Emulator

Ghidra features a powerful PCode emulator, which can be used to emulate whole functions or pieces of code.

Ghidralib wraps this emulator with a class called Emulator. The basic usage is as follows:

emu = Emulator()
emu.emulate(0x400000, 0x400010)
print(emu["eax"])

Basics

Looks easy enough, now let's try it in practice. Create and compile a following C program:

#include <stdio.h>
#include <stdlib.h>

int hash(int value) {
    return (value * 10) + (value ^ 7);
}

void check(int value) {
    if (hash(value) == 189) {
        printf("Success!");
    }
}

int main(int argc, char *argv[]) {
    if (argc != 2) { return 1; }
    check(atoi(argv[1]));
    return 0;
}

Compile it with gcc -O0 test.c -o test. Make sure to disable optimisation with -O0, so the functions are not optimized out. Now load this program to Ghidra, and open interactive console. And check that everything is in order:

>>> from ghidralib import *
>>> print(hex(Function("main").address))
0x401190
>>> print(hex(Function("check").address))
0x401159
>>> print(hex(Function("hash").address))
0x401136

Now the main point, let's try the Emulator. We may want to emulate the hash function to check how it behaves. For emulation we need a start and end address. You can copy it from the listing view, but for the demonstration I will print that with python too:

hash_function = Function("hash")
>>> for instr in hash_function.instructions:
...    print("0x{:x} {}".format(instr.address, instr))
... 
0x401136 PUSH RBP
0x401137 MOV RBP,RSP
0x40113a MOV dword ptr [RBP + -0x4],EDI
0x40113d MOV EDX,dword ptr [RBP + -0x4]
0x401140 MOV EAX,EDX
0x401142 SHL EAX,0x2
0x401145 ADD EAX,EDX
0x401147 ADD EAX,EAX
0x401149 MOV EDX,EAX
0x40114b MOV EAX,dword ptr [RBP + -0x4]
0x40114e XOR EAX,0x7
0x401151 ADD EAX,EDX
0x401153 POP RBP
0x401154 XOR EDX,EDX
0x401156 XOR EDI,EDI
0x401158 RET

Note: we assume Linux x64 ABI everywhere. If you're on Windows or another architecture, you'll need to adjust the code (especially register names).

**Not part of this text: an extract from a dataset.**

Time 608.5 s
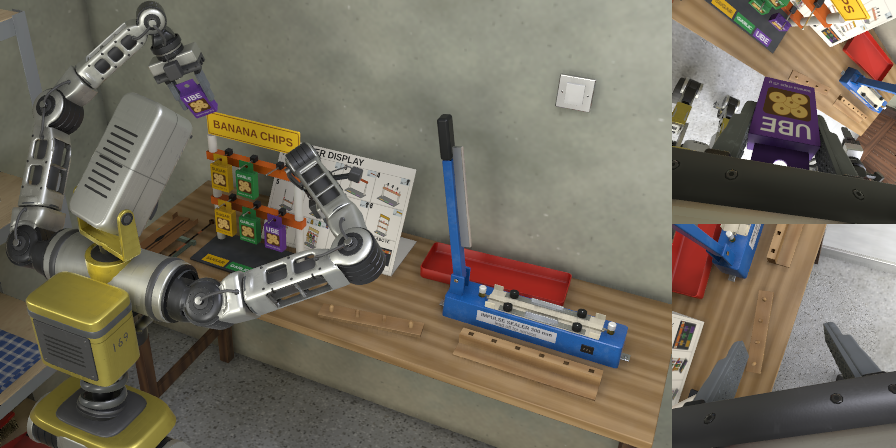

So we want to emulate between 0x401136 and 0x401158, and the parameter is in EDI.

>>> emu = Emulator()
>>> emu["RDI"] = 10  # We asume Linux x64 ABI
>>> emu.emulate(0x401136, 0x401158)
>>> print(emu["RAX"])
113

Great, we successfully emulated our first function. Instead of using hardcoded addresses, it's usually easier to use object attributes. This is equivalent:

>>> emu = Emulator()
>>> emu["RDI"] = 10
>>> emu.emulate(hash_function.address, hash_function.exitpoints)
>>> print(emu["RAX"])
113

Function.exitpoints is a list that contains all function exit points - perfect for our use-case here.

By the way, instead of indexing like emu["EAX"] you can use emu.read_register and emu.write_register. Consider using the more verbose format when writing reusable scripts, but emu["EAX"] is faster to type when working interactively.

Hooks

Often we are interested in the details of the execution, and we want to process every instruction in some way. We can easily do this using the callback parameter:

>>> emu = Emulator()
>>> def print_callback(emu):
...     instr = Instruction(emu.pc)
...     print("executing 0x{:x} {}".format(emu.pc, instr))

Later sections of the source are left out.